Crisis industrial sin precedentes: la capacidad instalada se hunde a niveles históricos, alerta sobre el rumbo económico
Con apenas un 54,4% en marzo de 2025, el indicador marcó el tercer peor inicio de año en la serie histórica, solo por encima de los fatídicos 2020 (pandemia) y 2024, en los que la industria también sufrió un parate masivo.

Los recientes datos publicados por el INDEC confirman lo que los sectores productivos vienen advirtiendo desde hace meses: la industria argentina atraviesa una crisis profunda, reflejada con crudeza en el desplome del uso de su capacidad instalada.
Pero esta vez no hubo virus ni confinamientos: el freno lo impuso la recesión provocada por las políticas del propio Gobierno. La gestión de Javier Milei parece haber profundizado el deterioro que comenzó en 2024 con medidas de ajuste, desregulación comercial y retracción del consumo. El resultado es una economía con máquinas apagadas, pymes asfixiadas y miles de empleos en riesgo.
Un modelo que importa productos y exporta industrias
Uno de los datos más alarmantes del informe es el crecimiento desmedido de las importaciones de bienes de consumo, que crecieron un 75,7% interanual, mientras que las importaciones de bienes intermedios —vitales para la producción local— apenas subieron un 6,1%. El mensaje es claro: se está favoreciendo el ingreso de productos terminados en lugar de insumos para producir localmente. Esta lógica de apertura indiscriminada destruye el tejido productivo nacional, sobre todo el más frágil: el de las pequeñas y medianas empresas.
Según el Observatorio PyME, el 40% de las PyMEs industriales se sienten amenazadas por las importaciones, una proporción que remite a los peores momentos del modelo aperturista de 2016 y 2018. De ellas, más de la mitad ya reporta caída en su participación en el mercado interno. Es decir: no pueden competir con productos importados que ingresan sin aranceles ni restricciones, a precios que una empresa nacional, con costos locales, no puede igualar.
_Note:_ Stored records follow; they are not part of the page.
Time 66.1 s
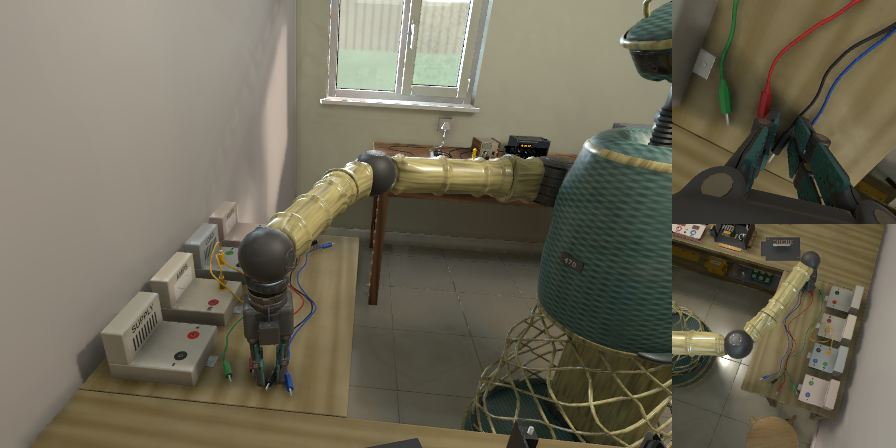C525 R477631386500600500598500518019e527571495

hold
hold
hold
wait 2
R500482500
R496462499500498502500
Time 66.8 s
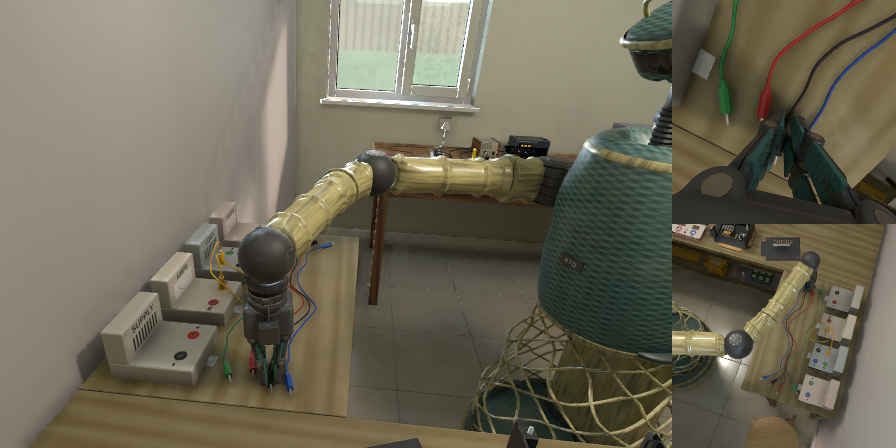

Consumo bajo y ninguna señal de reactivación
Al impacto de la apertura se suma un consumo en niveles históricamente bajos. La recesión, alimentada por el ajuste fiscal, la caída del poder adquisitivo y la inflación persistente, hace que no haya demanda suficiente para sostener la producción. Las fábricas, entonces, reducen turnos, apagan líneas y evitan cualquier inversión. De hecho, un nivel de utilización de la capacidad instalada tan bajo implica no solo una parálisis productiva, sino también un desaliento total a la inversión. Hoy, lejos del ideal de entre 70% y 80% —punto en el que las empresas empiezan a ampliar su capacidad—, la industria argentina opera en modo supervivencia.
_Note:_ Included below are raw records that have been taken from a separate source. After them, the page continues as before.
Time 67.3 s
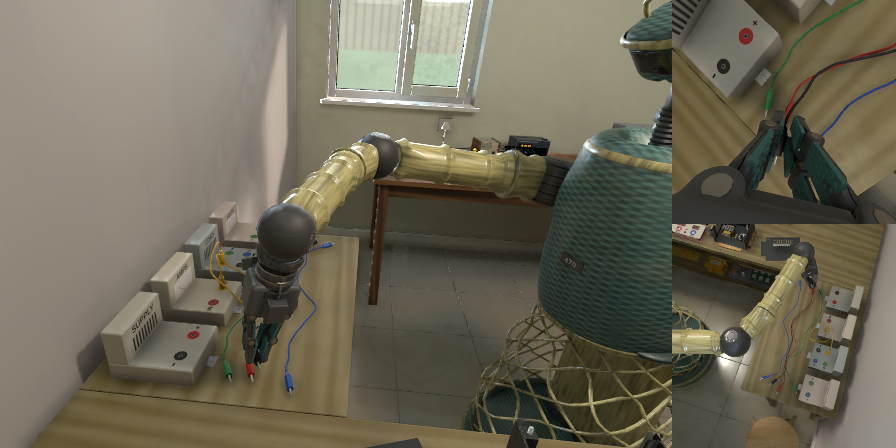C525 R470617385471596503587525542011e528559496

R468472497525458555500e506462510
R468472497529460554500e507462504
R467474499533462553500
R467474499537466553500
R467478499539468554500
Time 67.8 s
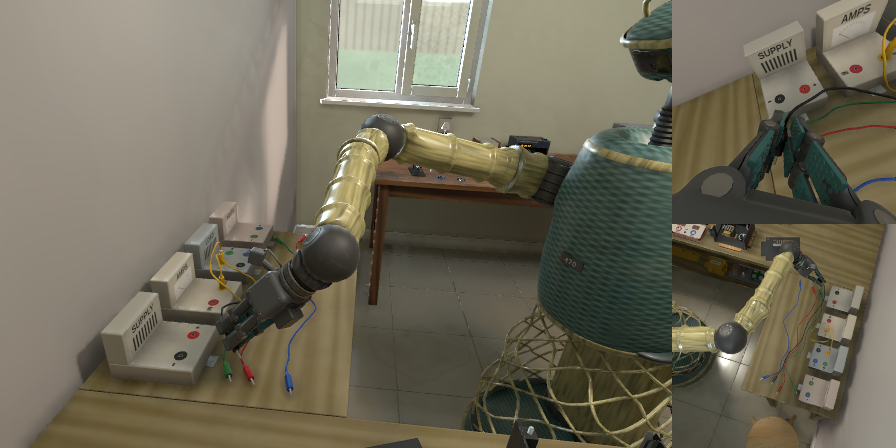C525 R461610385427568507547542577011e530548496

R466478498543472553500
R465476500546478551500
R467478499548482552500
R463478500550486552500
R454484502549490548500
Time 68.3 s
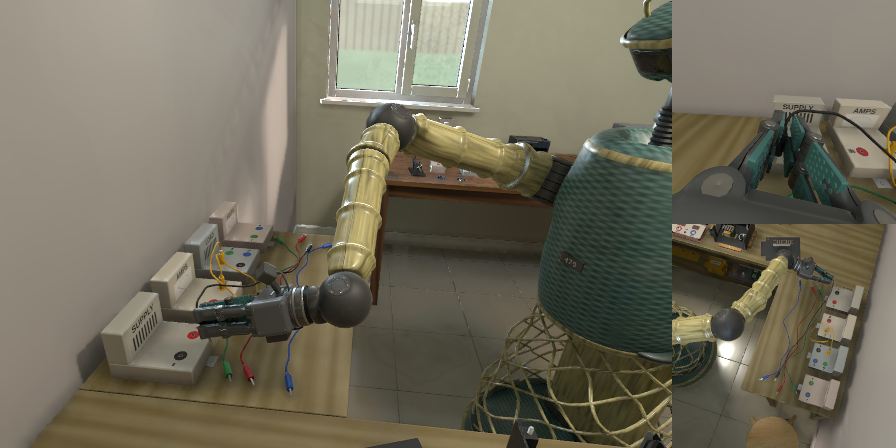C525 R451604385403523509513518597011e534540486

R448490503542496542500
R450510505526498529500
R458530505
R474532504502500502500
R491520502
Una política que se aleja del desarrollo
La caída del uso de la capacidad instalada no es solo un dato técnico, sino un reflejo estructural de la orientación económica. Un país que no produce, no crece; y un país que no cuida a su industria, condena su futuro. Lo que se observa en los datos del INDEC es el resultado directo de un modelo que abandona la producción nacional y favorece la especulación, la importación y la reprimarización de la economía.
La falta de una política industrial, la desregulación comercial y el retiro del Estado de su rol como impulsor del desarrollo han llevado a la industria argentina a un punto de quiebre. Si no se revierte este rumbo, lo que está en riesgo no es solo la recuperación económica, sino la soberanía productiva del país.
Mientras las máquinas siguen apagadas y las fábricas operan a medio ritmo, el Gobierno no ofrece un horizonte de reactivación. La crisis industrial ya no es una amenaza futura: es un presente alarmante que exige respuestas inmediatas. Pero por ahora, lo único que llega desde el oficialismo es silencio… o más ajuste.